What comes after DRAM?

DRAM is at the end of the road, having painted itself into a technology corner with nowhere to go. DRAM lithography has lagged NAND and logic because of the complexities of the capacitor construction. The roadmap from ASML, the world’s leader in lithography, shows the technology used in production for various memory types. The first 3D-NAND from Samsung appeared in production in late 2013. It’s interesting to see that NAND which has been in production since the early 1990’s converted from planar to 3D in only 3 short years. It’s likely that DRAM will follow a similar conversion, despite the roadmap showing that it will continue forever. It will be strictly an economic decision. As soon as the replacement technology drives a better financial solution for manufacturers, the legacy products will be sharply curtailed.

That replacement technology has been discussed for years in the general class called Storage Class Memory (SCM), as an intermediate technology between DRAM and storage. SCM is finally here, introduced by Intel in the form of 3D-Xpoint and Optane SSDs.

Intel’s M.2 Optane SSD was introduced in March 2017 with shipments starting in April. 3D-XP is more expensive than NAND, and putting 3D-XP behind an NVMe interface is limiting the performance of the solution. But these initial products are half the cost and volumetrically denser the DRAM. As DRAM becomes more difficult to scale, meaning it’s cost does not fall as quickly as it has historically, solutions like 3D-Xpoint will find their way into the memory hierarchy. As with any new memory technology or interface, the initial capabilities don’t represent the performance potential, but the new technology represents a solution that is scalable into the future, just as 3D-NAND has killed planar NAND.

Of course, 3D-XPoint has one more significant advantage over DRAM: like 3D-NAND, the 3D-XP circuits and bitcells can be stacked during the fabrication process. The name of the product implies it and the ASML roadmap confirms. Instead of 32, 48 or 64 layers like 3D-NAND, the 3D-XP roadmap shows a 2, 4, 8 progression. Again, stacking the layers during fabrication adds cost linearly instead of exponentially. There’s lots of road ahead for the 3D-XP roadmap and none for DRAM fabrication.
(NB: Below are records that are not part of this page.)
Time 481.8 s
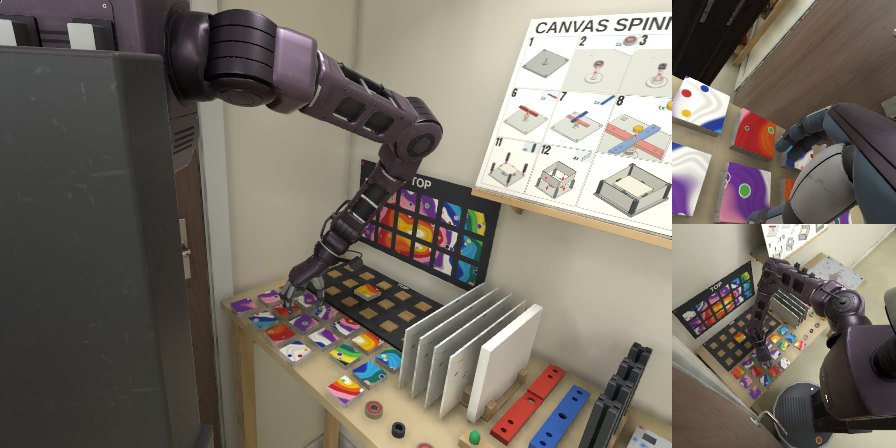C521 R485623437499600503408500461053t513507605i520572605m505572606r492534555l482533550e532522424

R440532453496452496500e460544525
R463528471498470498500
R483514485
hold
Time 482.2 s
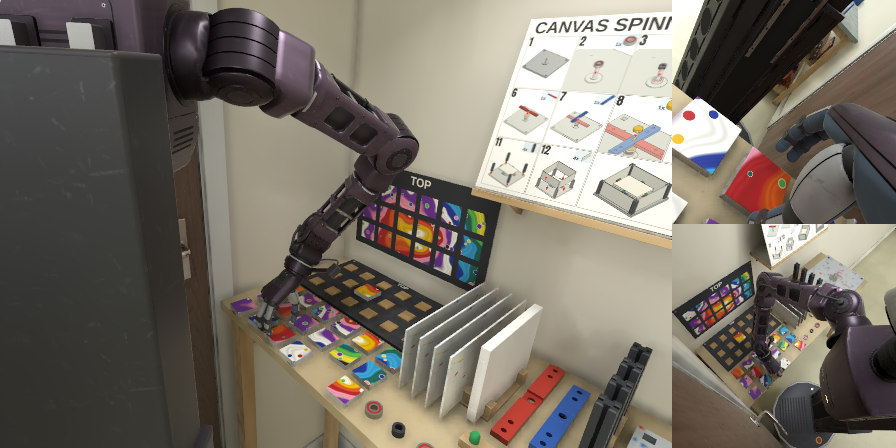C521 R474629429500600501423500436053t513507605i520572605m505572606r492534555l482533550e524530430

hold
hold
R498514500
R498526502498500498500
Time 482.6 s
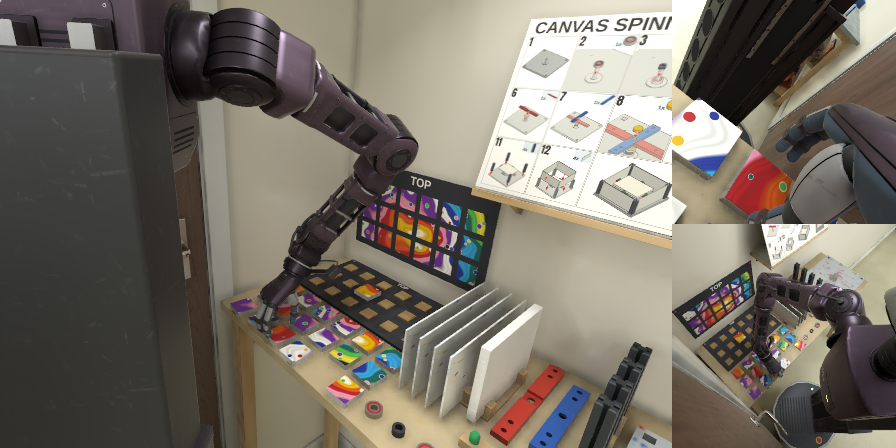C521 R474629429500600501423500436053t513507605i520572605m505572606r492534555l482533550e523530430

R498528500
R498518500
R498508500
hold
A different 3D solution: Package and Die Stacking

DRAM does still have certain performance advantages over 3D-Xpoint. It has infinite write endurance, nearly symmetric and low read-write latencies, and high bandwidth. DRAM can never be fully replaced by 3D-XPoint. Instead, expect it to migrate to dense packaging solutions either in the form of LPDDR with package on package (POP) solutions or High Bandwidth Memory (HBM) using Through Silicon Via (TSV) packaging technology as used with both Intel (Altera) in conjunction with EMIB packaging and Xilinx FPGAs with Silicon interposer technology. These direct-attach DRAM solutions, where the host processor has a direct connection to DRAM, have always been the mainstay of the off-chip memory solution and have delivered the best performance for off chip memory. Memory has focused on cost effective capacity and has been architected to maximize performance within those higher order constraints. Now, with the emergence of SCMs, the capacity of DRAM is not as critical as improving the performance. Expect future DRAM to focus on lower latency and higher bandwidth, rather than maximum capacity and lower power. Keep in mind that DRAM performance today is very poor compared to on-chip SRAM. Improving latency and bandwidth will help, but will be limited by the chip-to-chip interconnect. The solution to overcome this is to move the DRAM onto the package in the form of a multi-chip package or heterogeneous integration.

Implications for Embedded Markets and Long Term Support

Every memory manufacturer is increasing investment into NAND production and decreasing that for DRAM. Combined with the threat from 3D-Xpoint it’s entirely possible that DRAM will end as abruptly as planar NAND has, leaving the industry with DDR4 for servers, Graphics DRAM, and mobile DRAM. Embedded and legacy markets for memories will never run in the volume needed to justify a die shrink onto the most advanced process nodes. Let the buyer beware of chasing down a technology path with a finite support life from the primary suppliers, yet also one which is too expensive for secondary fabless suppliers to follow and support.

Even without the 3 big manufacturers, DDR3 is multi-sourced and manufactured in two different DRAM foundries. Without the big 3 suppliers DDR4 appears to be limited to only one foundry, one density, and quite possible two suppliers shipping the same device. It has been publicly disclosed that this foundry has ended business relationships with their process technology provider, so the likelihood of keeping pace with 8Gb capacity or DDR5 technology, if that ever materializes, it a risky proposition. DRAM process technology is highly specialized, heavily protected against infringement, and like any semiconductor process, impossible to develop quickly and independently. The chance of a new company entering the DRAM business is zero. This makes DDR4 high risk for long term assurance of supply and is not recommended for systems and markets requiring long term support.